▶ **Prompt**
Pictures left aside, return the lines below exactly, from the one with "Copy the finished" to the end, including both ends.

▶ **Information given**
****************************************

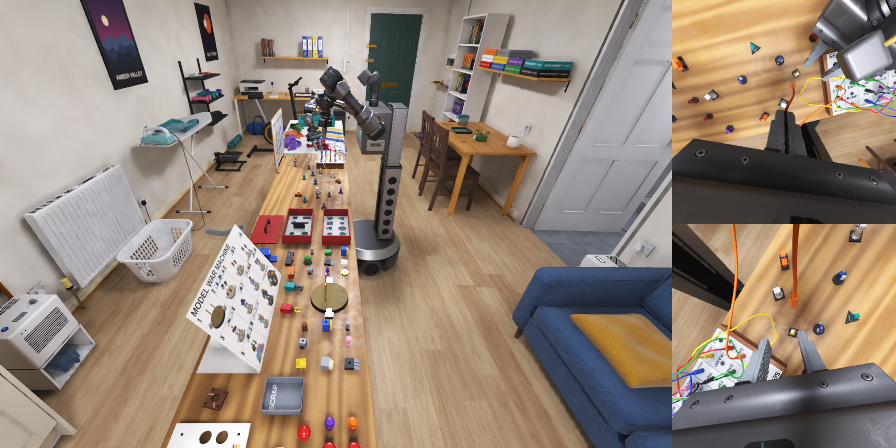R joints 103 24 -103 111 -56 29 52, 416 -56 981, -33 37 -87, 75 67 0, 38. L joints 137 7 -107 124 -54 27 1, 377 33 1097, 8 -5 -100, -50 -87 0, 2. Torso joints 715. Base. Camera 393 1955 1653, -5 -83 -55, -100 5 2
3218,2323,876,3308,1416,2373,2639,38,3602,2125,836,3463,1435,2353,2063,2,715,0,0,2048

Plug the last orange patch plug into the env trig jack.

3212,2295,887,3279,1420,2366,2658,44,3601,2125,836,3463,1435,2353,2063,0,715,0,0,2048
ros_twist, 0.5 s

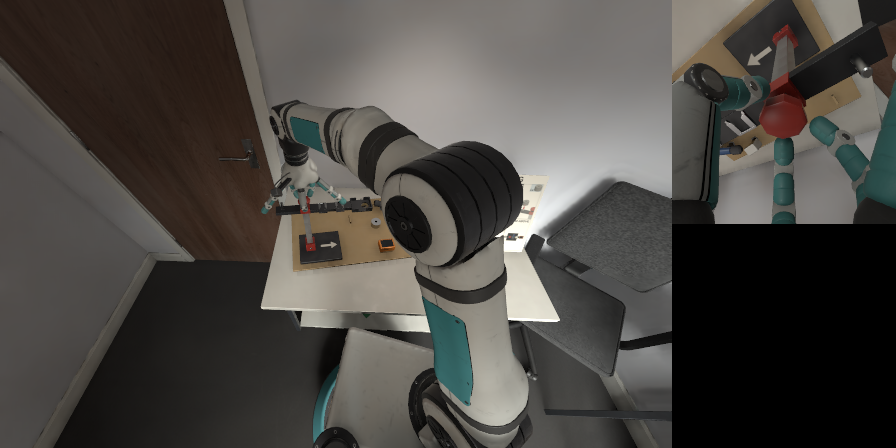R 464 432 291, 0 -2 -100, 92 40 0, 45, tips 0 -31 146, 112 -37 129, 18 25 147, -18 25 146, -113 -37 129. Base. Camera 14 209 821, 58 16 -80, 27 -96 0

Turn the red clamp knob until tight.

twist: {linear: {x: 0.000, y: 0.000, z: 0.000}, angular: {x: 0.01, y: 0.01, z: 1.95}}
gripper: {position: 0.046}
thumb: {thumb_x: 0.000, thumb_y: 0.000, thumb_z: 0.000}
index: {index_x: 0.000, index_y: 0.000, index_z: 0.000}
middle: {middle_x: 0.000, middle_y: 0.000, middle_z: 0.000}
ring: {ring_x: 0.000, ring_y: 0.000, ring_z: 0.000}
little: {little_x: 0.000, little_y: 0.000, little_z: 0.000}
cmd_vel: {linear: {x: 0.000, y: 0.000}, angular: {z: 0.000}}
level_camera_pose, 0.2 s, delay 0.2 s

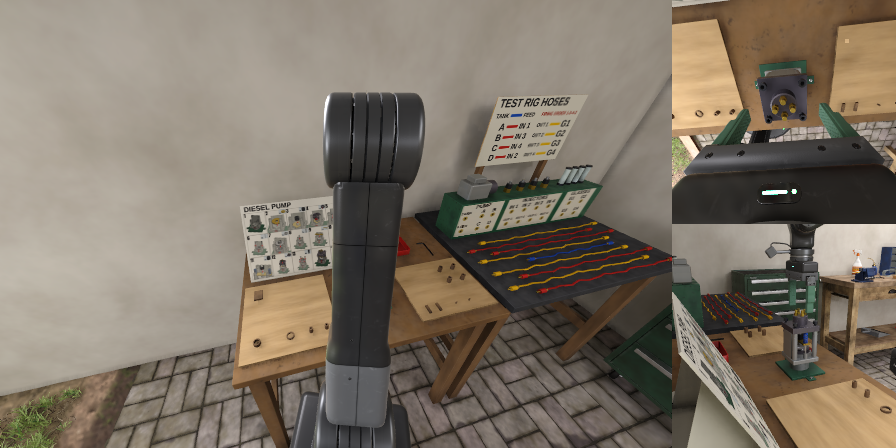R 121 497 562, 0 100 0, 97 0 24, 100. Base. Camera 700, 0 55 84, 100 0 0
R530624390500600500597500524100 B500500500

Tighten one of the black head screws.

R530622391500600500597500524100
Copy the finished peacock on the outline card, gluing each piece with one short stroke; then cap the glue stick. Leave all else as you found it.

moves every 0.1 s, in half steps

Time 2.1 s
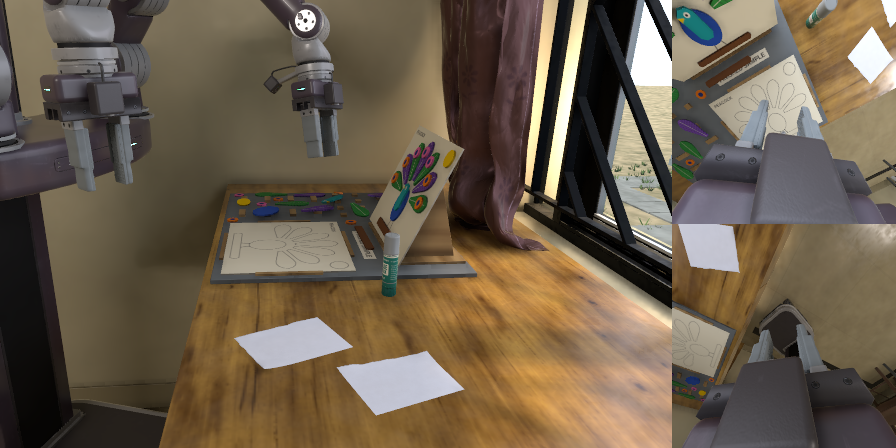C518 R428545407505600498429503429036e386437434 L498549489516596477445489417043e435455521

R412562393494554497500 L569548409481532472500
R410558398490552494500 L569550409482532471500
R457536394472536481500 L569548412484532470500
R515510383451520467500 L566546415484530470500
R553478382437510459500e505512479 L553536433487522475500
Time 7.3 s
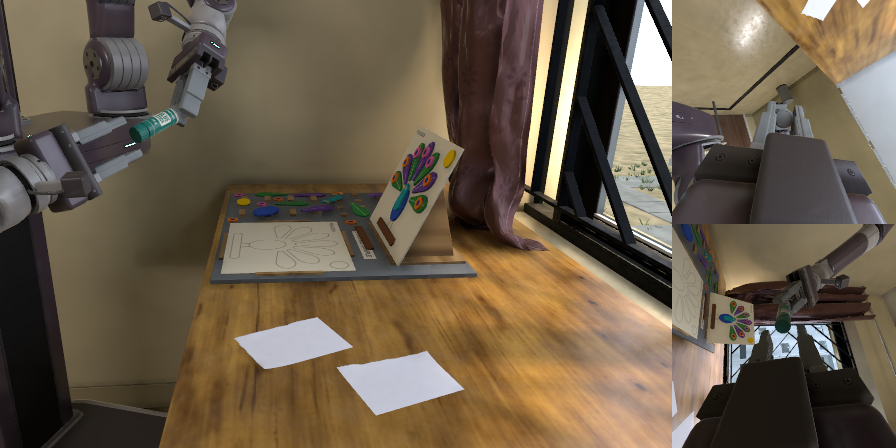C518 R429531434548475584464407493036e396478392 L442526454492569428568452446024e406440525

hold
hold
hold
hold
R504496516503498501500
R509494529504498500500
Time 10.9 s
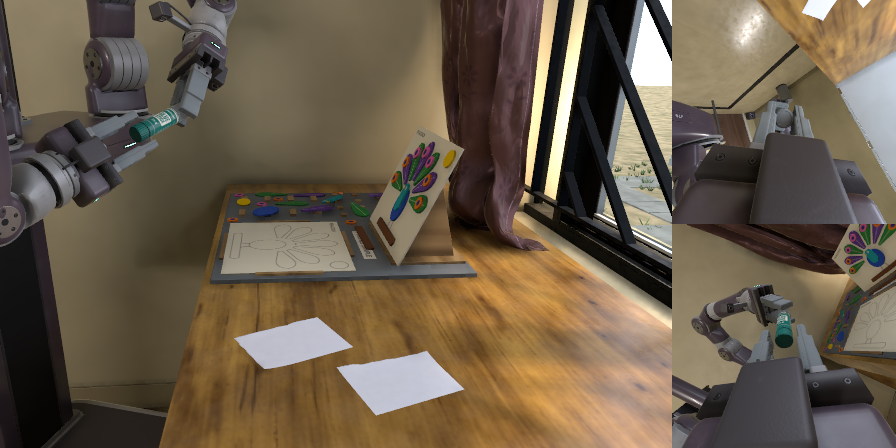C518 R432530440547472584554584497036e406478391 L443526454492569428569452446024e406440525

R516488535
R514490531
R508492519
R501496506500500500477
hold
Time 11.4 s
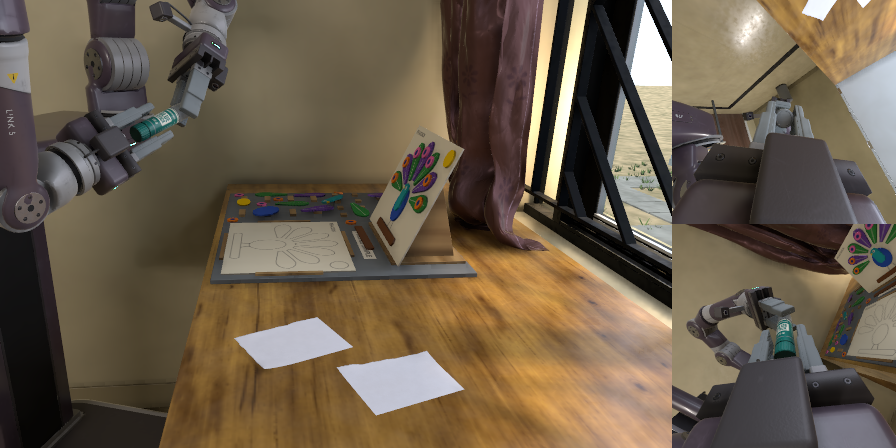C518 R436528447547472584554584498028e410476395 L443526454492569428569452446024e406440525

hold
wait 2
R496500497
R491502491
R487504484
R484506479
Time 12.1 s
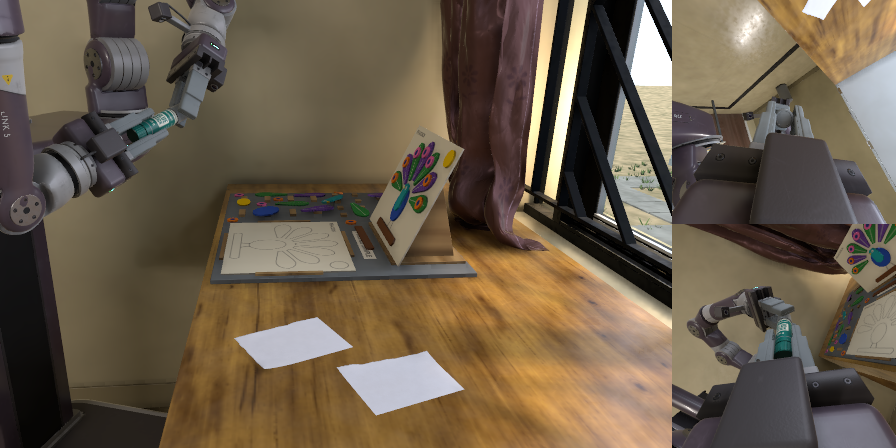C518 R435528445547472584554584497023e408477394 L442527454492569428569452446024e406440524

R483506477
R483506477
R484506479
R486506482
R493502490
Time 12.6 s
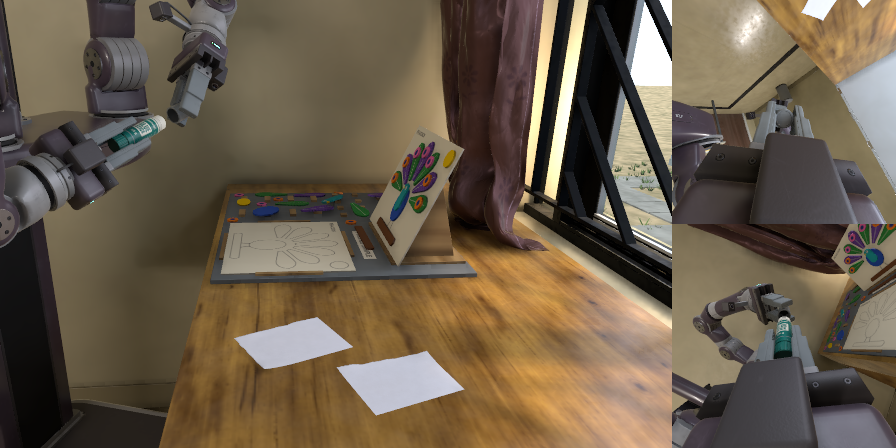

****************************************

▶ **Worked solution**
Copy the finished peacock on the outline card, gluing each piece with one short stroke; then cap the glue stick. Leave all else as you found it.

moves every 0.1 s, in half steps

Time 2.1 s
C518 R428545407505600498429503429036e386437434 L498549489516596477445489417043e435455521

R412562393494554497500 L569548409481532472500
R410558398490552494500 L569550409482532471500
R457536394472536481500 L569548412484532470500
R515510383451520467500 L566546415484530470500
R553478382437510459500e505512479 L553536433487522475500
Time 7.3 s
C518 R429531434548475584464407493036e396478392 L442526454492569428568452446024e406440525

hold
hold
hold
hold
R504496516503498501500
R509494529504498500500
Time 10.9 s
C518 R432530440547472584554584497036e406478391 L443526454492569428569452446024e406440525

R516488535
R514490531
R508492519
R501496506500500500477
hold
Time 11.4 s
C518 R436528447547472584554584498028e410476395 L443526454492569428569452446024e406440525

hold
wait 2
R496500497
R491502491
R487504484
R484506479
Time 12.1 s
C518 R435528445547472584554584497023e408477394 L442527454492569428569452446024e406440524

R483506477
R483506477
R484506479
R486506482
R493502490
Time 12.6 s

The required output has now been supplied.